I doubt this is a problem that's fixable with software.
Another bad thing about the stack dump is that it taints your kernel with the 'W' for warning.
Well, we can drop the stack dump, but then people won't even report the
problem, I guess.
And about ehci_hcd taking 5 seconds to reset... theres nothing to fix there?
It was 1-4 that took 5 seconds, not usb1 or 0000:00:1d.7 (either of which might reasonably be called ehci_hcd). What is the 1-4 device, anyway?

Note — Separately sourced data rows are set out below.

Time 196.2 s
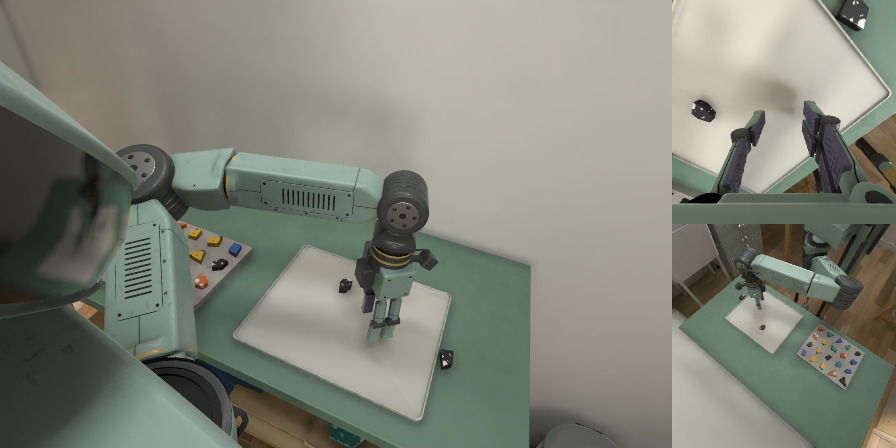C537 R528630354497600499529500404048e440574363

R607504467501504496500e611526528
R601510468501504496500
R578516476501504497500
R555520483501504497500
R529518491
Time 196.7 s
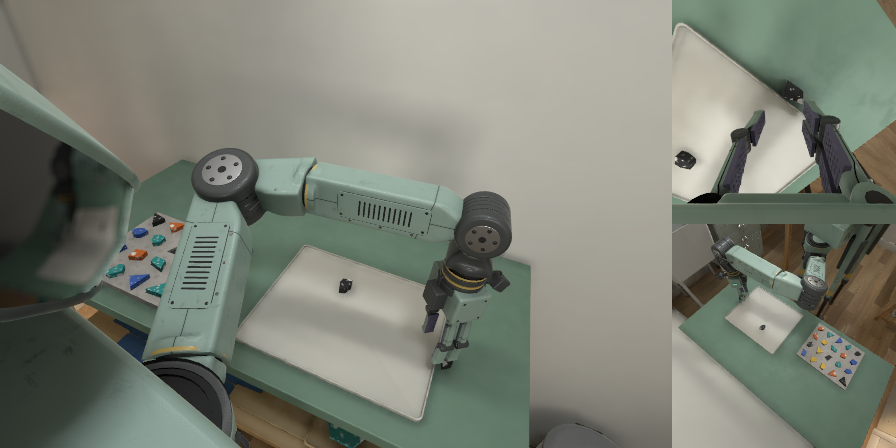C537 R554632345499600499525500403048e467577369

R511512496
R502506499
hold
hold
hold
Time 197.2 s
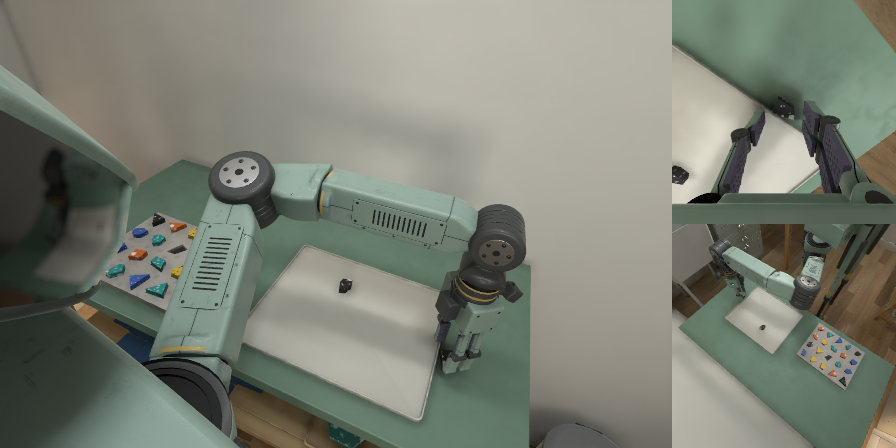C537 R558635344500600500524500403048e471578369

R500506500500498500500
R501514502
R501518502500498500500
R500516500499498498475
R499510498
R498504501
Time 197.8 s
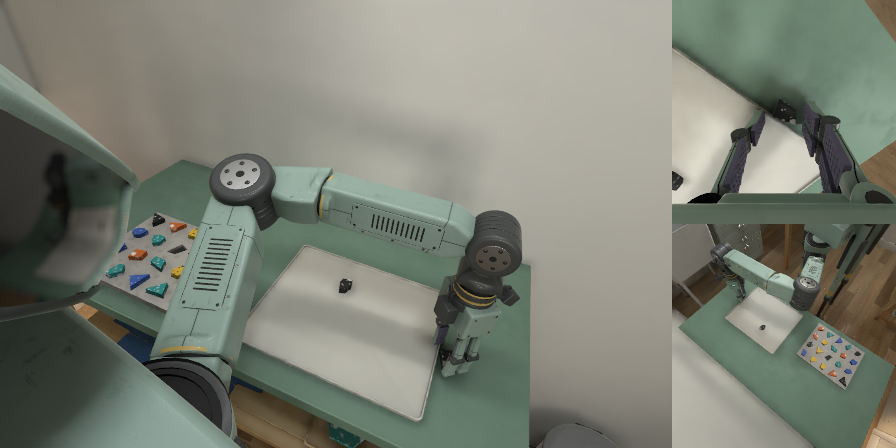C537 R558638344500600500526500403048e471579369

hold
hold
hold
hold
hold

Dan's timing calculations in comment #13 aren't right. The ATA and USB resumes ran in parallel, taking 5 seconds overall. As for why the USB resume took so long, I can't tell from this log. Enabling CONFIG_USB_DEBUG might help.
By the way, the real bottleneck is the PNP0C0A:00 device, whatever that is:
[ 9294.000258] call PNP0C0A:00+ returned 0 after 9187140 usecs
PNP0C0A is ACPI battery.
could this be something like https://bugzilla.kernel.org/show_bug.cgi?id=8246 ?
does the kernel boot option "acpi=rsdt" help?
(In reply to comment #9)
> I'll report back if this happens again. Please tell me if there is more I can
I guess the >10s resume didn't happen anymore, closing.